Court File and Parties
COURT FILE NO.: CV-14-517805 MOTION HEARD: 2020 02 24
Superior Court of Justice - Ontario
RE: DK Manufacturing Group Ltd. o/a D.K.M.G. and S.G. Investments Group Ltd. v. Co-Operators General Insurance Company, The Alarm Factory Inc., and National Fire Adjustment Co., Inc.
BEFORE: MASTER R. A. MUIR
COUNSEL: Yadvinder S. Toor for the plaintiffs Frank Caruso for National Fire Adjustment Co., Inc. Robert W. Dowhan for Co-Operators General Insurance Company
Reasons for Decision
[1] The plaintiffs bring this motion pursuant to Rule 39.02(2) of the Rules of Civil Procedure, RRO 1990, Reg. 194 (the “Rules”). The plaintiffs seek leave of the court to file further affidavits after having conducted cross-examinations.
[2] The cross-examinations took place in connection with motions brought by the defendants seeking an order that the plaintiffs post security for costs. The defendants are opposed to the plaintiffs’ motion.
[3] This action involves a claim for damages arising from a fire at a commercial property owned by the plaintiff S.G. Investments Group Ltd. and occupied by the plaintiff and related corporation DK Manufacturing Group Ltd. The defendant Co-Operators General Insurance Company (“Co-Operators”) issued commercial insurance policies to the plaintiffs. Following the fire, the plaintiffs retained the defendant National Fire Adjustment Co., Inc. (“NFA”) to assist with the adjustment of their claim under the policies of insurance.
[4] Certain parts of the plaintiffs’ claim were disposed of by Justice Stinson on a summary judgment motion decided June 20, 2016. The plaintiffs’ remaining claims appear to allege that Co-Operators and NFA failed to adjust the plaintiffs’ claim in a timely manner which resulted in the plaintiffs’ bank calling its loans.

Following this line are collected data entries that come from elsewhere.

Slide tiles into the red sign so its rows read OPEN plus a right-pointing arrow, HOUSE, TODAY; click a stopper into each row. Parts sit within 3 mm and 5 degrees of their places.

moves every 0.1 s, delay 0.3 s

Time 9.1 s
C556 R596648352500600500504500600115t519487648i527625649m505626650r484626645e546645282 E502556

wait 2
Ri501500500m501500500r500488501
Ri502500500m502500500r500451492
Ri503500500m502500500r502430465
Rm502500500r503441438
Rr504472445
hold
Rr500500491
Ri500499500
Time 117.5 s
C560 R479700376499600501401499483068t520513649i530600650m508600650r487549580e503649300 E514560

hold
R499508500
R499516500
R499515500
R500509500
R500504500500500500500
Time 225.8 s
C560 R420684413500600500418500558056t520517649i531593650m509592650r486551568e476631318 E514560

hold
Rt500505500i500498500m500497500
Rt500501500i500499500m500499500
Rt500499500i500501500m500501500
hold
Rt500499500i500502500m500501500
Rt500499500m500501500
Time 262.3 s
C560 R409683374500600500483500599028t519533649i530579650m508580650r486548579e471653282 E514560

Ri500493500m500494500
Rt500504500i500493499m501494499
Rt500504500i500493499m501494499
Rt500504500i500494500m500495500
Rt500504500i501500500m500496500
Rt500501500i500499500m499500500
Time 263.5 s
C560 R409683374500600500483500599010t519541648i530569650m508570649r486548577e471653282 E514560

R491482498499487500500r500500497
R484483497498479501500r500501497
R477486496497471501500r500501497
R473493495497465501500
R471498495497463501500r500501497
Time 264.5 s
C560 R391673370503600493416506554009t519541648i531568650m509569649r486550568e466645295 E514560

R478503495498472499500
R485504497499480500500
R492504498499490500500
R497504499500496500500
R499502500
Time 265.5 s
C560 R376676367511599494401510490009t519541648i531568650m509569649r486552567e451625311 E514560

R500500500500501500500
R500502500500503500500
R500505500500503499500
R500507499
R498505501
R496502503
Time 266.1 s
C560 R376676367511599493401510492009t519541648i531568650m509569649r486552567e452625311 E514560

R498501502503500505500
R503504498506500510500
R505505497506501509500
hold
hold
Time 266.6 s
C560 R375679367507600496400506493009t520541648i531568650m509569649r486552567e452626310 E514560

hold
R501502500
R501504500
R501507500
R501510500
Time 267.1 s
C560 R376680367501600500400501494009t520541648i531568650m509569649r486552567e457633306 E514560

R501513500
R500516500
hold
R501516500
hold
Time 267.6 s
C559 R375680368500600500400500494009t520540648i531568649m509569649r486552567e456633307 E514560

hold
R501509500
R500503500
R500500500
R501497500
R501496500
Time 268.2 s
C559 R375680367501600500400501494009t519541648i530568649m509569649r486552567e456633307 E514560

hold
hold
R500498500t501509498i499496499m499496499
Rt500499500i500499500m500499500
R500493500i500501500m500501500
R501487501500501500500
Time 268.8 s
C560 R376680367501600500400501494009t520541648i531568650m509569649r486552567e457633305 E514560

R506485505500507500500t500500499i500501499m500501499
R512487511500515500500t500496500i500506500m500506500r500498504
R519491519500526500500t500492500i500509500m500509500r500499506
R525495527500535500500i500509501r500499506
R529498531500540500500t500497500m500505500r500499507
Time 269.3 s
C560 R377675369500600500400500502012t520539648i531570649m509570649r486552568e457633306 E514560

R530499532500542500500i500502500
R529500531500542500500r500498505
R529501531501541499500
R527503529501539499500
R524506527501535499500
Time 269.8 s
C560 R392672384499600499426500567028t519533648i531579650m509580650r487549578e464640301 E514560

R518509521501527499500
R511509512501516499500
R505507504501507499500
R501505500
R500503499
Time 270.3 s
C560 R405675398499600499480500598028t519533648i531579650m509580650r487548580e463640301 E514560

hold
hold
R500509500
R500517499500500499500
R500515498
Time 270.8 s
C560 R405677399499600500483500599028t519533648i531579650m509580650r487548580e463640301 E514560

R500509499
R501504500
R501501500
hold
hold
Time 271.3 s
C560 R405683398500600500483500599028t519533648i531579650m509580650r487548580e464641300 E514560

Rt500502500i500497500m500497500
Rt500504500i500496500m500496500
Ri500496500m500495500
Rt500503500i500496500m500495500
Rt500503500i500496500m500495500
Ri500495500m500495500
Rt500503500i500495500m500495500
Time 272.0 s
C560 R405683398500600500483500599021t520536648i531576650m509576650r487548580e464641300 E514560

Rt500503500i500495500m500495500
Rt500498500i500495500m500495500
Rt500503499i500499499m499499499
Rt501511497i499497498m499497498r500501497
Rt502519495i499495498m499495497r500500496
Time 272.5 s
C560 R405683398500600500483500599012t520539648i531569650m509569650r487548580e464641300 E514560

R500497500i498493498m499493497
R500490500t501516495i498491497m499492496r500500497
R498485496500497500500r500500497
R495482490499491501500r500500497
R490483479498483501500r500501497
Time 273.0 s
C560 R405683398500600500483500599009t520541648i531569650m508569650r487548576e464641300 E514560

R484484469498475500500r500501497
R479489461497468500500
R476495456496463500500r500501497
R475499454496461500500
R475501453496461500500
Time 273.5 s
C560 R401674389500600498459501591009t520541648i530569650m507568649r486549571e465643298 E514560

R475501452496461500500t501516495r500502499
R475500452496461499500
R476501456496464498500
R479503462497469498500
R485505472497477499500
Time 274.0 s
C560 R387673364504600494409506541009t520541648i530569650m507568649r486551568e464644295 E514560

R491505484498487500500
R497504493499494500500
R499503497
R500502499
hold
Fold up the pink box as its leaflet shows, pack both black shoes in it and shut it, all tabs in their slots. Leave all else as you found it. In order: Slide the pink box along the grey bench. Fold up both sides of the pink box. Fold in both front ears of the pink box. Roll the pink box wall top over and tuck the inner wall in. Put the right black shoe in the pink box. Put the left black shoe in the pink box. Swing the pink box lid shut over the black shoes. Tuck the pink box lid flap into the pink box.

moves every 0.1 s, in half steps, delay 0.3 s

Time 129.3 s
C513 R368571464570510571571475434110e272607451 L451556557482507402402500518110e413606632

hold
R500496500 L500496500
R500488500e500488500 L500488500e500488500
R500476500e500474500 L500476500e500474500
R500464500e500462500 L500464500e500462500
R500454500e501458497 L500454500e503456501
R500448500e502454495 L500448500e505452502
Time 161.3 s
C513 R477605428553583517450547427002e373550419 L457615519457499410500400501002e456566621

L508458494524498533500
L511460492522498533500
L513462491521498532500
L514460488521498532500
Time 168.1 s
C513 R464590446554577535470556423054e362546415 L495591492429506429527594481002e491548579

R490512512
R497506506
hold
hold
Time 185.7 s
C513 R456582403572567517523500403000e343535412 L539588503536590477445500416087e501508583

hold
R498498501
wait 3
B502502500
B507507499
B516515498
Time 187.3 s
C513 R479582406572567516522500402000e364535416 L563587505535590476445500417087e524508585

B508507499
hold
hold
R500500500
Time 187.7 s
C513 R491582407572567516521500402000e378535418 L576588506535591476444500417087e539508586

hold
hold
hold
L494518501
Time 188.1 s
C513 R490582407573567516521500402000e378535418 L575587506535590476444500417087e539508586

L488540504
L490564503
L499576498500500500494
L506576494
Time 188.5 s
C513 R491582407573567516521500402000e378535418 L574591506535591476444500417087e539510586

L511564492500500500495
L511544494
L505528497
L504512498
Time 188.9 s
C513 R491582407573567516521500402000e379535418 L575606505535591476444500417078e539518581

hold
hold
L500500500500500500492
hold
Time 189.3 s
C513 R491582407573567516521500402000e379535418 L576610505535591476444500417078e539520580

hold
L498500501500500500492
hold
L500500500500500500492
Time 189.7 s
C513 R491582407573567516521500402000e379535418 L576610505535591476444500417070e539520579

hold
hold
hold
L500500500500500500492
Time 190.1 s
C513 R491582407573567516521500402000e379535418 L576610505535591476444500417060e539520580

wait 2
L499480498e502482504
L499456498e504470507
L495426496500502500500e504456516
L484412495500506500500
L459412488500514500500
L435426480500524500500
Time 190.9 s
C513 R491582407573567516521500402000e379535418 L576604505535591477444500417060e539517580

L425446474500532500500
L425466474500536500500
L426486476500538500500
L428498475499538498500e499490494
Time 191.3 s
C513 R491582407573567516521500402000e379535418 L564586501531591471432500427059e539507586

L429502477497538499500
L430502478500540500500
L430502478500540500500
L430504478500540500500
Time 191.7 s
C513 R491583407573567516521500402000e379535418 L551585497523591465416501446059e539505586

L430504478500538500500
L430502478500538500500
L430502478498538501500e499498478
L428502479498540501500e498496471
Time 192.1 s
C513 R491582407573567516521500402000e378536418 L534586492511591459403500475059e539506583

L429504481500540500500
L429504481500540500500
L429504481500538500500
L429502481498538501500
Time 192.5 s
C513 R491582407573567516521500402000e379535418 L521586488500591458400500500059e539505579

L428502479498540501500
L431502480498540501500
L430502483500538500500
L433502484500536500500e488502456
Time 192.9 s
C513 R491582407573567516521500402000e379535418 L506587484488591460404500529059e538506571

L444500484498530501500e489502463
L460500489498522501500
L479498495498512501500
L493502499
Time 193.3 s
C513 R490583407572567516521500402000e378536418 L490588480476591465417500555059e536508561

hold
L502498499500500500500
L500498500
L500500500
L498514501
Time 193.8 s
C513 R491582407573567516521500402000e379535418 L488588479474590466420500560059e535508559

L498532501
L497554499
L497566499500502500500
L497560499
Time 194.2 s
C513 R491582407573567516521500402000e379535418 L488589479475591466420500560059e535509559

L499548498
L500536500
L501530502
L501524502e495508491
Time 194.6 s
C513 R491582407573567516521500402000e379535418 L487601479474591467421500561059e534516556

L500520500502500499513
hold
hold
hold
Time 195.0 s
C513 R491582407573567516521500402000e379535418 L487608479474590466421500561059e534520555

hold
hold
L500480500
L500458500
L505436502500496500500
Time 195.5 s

The plaintiffs allege they have suffered business losses arising from the defendants’ alleged delay and subsequent events. The defendants deny the plaintiffs’ claims.
[5] The defendants’ security for costs motions were first brought in the summer of 2019 pursuant to a timetable order established by Justice Stinson. The plaintiffs’ responding motion record was delivered at the end of August 2019. Initially, the lawyer for the plaintiffs had advised the defendants’ lawyers that at least one of the plaintiffs had sufficient assets in Ontario to respond to a potential costs order. However, the lengthy responding record eventually delivered by the plaintiffs departed from that position and instead suggested that the plaintiffs and their principals were impecunious.
[6] The defendants then undertook some further investigation in a very short period of time. NFA served a reply affidavit late in the day on September 3, 2019. That affidavit identified potential assets of the principals of the plaintiffs that were not mentioned in the plaintiffs’ responding evidence.
[7] Cross-examinations were set to begin the following day. The plaintiffs were able to immediately address some of the items raised in the NFA reply affidavit and served supplementary affidavits later in the evening of September 3, 2019.
[8] Cross-examinations took place on September 4 and September 6, 2019.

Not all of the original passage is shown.